Here's my suggestion for bringing 5-level code into the 21st Century, in stages.

a) Make unshift on space standard; change Space to Letters Space.

b) Change WRU to ESC - not an exact equivalent of ASCII Escape, but allowing two
character control codes for things like WRU, BEL, BS (backspace) and so on.

And change BEL to Figures Space, so that one isn't forced to switch to letters
and then change back when introducing spaces into figures. (Note, though, as
that is the figures shift of a letter, not a code on its own, unlike Letters
Space, it doesn't serve as a reminder that one is in figures shift.)

c) A first expansion of the character repertoire to include lower-case and more
figures characters can now be introduced.

However, what I propose will be different from, and simpler than, either ITU
recommendation S.2 (where a "superfluous" LTRS issued in letters case toggles
between upper and lower case) or ASCII over AMTOR (where the all zeroes
character, used elsewhere as a third shift for languages like Russian or Greek,
switches to the alternate characters).

Since I propose not only to shift the letters case into upper and lower case,
but also to shift the figures case for additional characters, now there would be
more positions that could be spared for control codes. So instead of using ESC,
I would make the UC and LC shifts two additional control codes within the
figures case.

d) And then a second expansion of the character repertoire, to allow the equivalent of a "third shift" for supporting a non-Latin alphabet, would also be provided for right from the start in the basic design.

However, the all-zeroes character would _not_ be used to shift into it. Instead, an additional two control codes would be taken from the figures case, SI and SO, similar to ASCII.

So I envisage the figures case as looking like this:

QWERTYUIOP - 1234567890 in lower case, and !@#$%&*() in upper case.

ASDFGHJKL - -' ESC n n n Fig Sp SI SO in lower case, and _" ESC n n n Fig Sp SI SO in upper case.

ZXCVBNM - ? / ; = ? , . in lower case, and ? ? : + ? in upper case.

The two unused ? positions and the three national use n positions would be somehow assigned to the four positions needed for additional ASCII characters. One possibility would be:

ASDFGHJKL - -' ESC ~[] Fig Sp SI SO in lower case, and _" ESC `{} Fig Sp SI SO in upper case.

ZXCVBNM - \ / ; = ? , . in lower case, and | ? : + ? in upper case.

taking as much inspiration as possible from ASCII over AMTOR.

e) But what about unshift on space? How can that be reconciled with having a
third shift language?

One extra character is available: 00000. So while the regular space character
becomes a letters space, this character could become the "third space".

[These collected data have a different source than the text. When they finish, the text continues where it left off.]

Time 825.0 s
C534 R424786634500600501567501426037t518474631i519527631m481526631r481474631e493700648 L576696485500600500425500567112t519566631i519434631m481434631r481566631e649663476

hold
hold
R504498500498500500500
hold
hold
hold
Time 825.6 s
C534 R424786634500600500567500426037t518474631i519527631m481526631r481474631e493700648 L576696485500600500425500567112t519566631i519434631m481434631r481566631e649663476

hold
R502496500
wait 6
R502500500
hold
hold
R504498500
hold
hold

However, *that* has a grievous flaw.

11111 is a _shift_ code, the letters shift, so that despite it doing something,
because what it does can be fully undone by a subsequent shift code, it can
still also serve the same function as DEL in ASCII - correcting errors by
punching over the character involved.

00000 is the code that is present on the blank leader of tape. So it shouldn't
"do something" irrevocable like advancing the carriage one space. It should be
allowed to perform the function of NUL in ASCII, which it could back when it was
used as the third-language shift.

But the idea of having both a "letters space" and a "third space" so that there
is a constant reminder of the state is useful and important - the vulnerability
of stateful five-level code is the very issue I'm trying to address.

Well, there _is_ another shift code already present.

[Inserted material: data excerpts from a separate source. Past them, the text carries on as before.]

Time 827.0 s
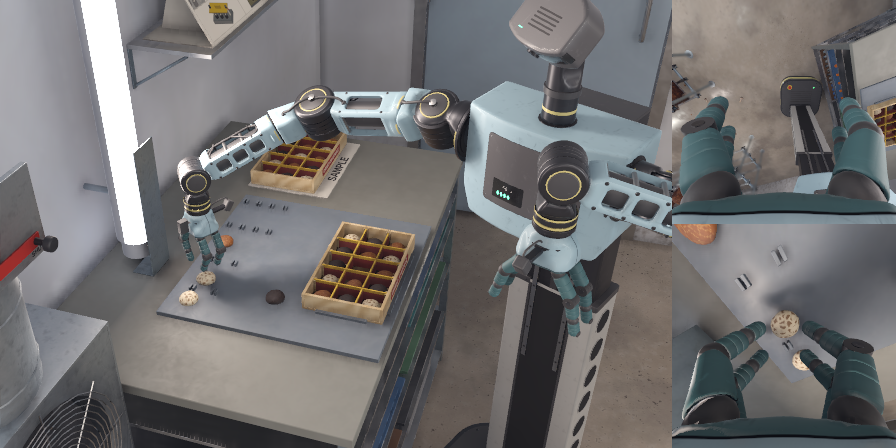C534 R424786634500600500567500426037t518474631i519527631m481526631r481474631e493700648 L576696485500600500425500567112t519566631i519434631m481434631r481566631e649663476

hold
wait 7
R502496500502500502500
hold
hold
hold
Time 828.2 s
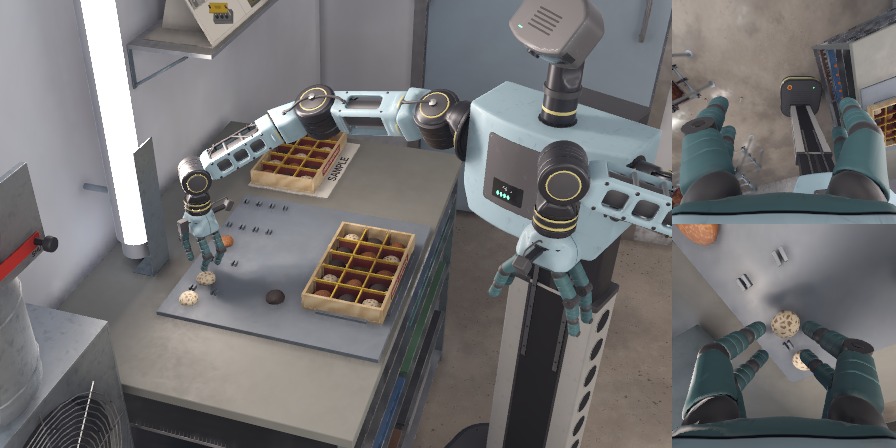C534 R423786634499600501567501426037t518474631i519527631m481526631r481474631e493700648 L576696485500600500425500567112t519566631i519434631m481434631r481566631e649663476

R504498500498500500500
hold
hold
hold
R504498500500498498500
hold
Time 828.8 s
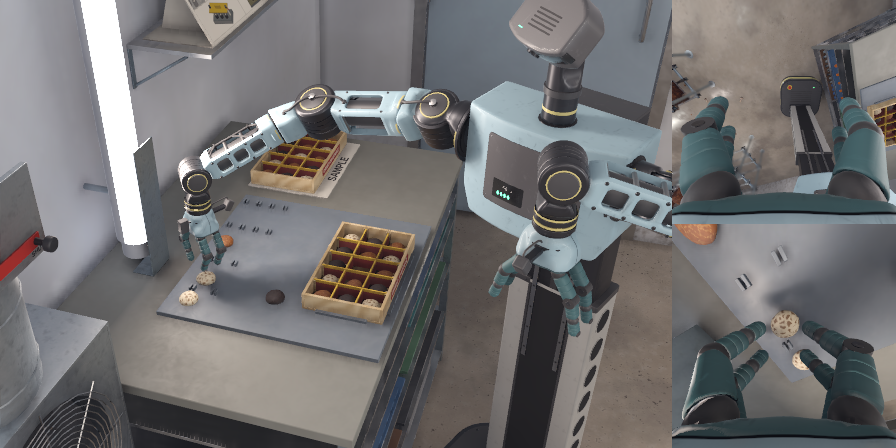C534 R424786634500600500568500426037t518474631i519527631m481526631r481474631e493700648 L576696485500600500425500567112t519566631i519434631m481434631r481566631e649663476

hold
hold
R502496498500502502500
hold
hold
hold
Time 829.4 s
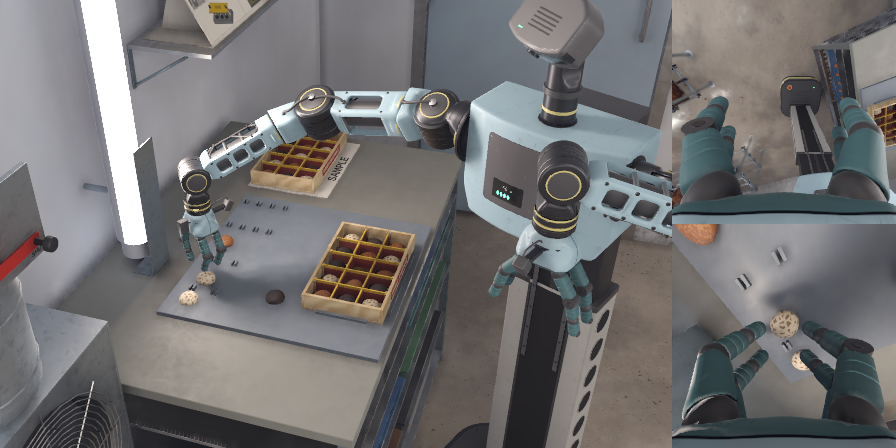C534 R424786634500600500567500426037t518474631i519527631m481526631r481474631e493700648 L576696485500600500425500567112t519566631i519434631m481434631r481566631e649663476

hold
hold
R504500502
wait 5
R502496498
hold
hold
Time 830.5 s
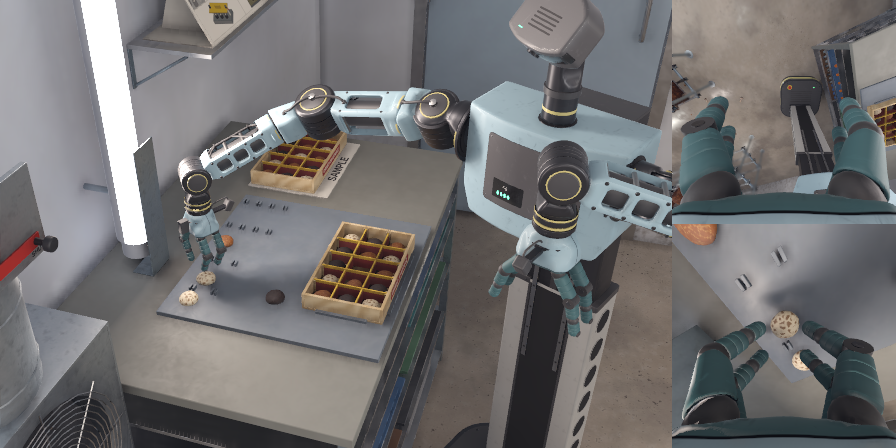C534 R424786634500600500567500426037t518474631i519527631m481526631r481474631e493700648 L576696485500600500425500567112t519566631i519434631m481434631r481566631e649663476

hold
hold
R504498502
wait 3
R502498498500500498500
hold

So I propose to change the assignment of the FIGS shift code from its present
value to the all-zeroes code.

But instead of "third space" getting the existing FIGS shift code, since the
space is the most common character, it should get a code with only one bit set,
like the code for the regular space, here used for "letters space".

So I propose that "third space" should get the existing code for *carriage
return*, with carriage return getting the existing FIGS shift code.

It's unfortunate that the existing assignments of two characters are changed in
an incompatible manner, but this allows the revised code to be faithful to the
original rationale behind the design of the ITA 2 code.

To be specific:

Since the upper case and lower case codes are _within_ the figures shift, the
letters shift, as well as SI and SO, must not affect the upper/lower case shift.

Figures shift, on the other hand, could always proceed to lower case within the
figures case, so as to go directly to the digits and the most common punctuation
marks.

SI goes to the "third shift" language, and SO returns from it to the Latin
alphabet. The characters for the figures case may also be different in the third
shift language, not just the ones in the letters case.

John Savard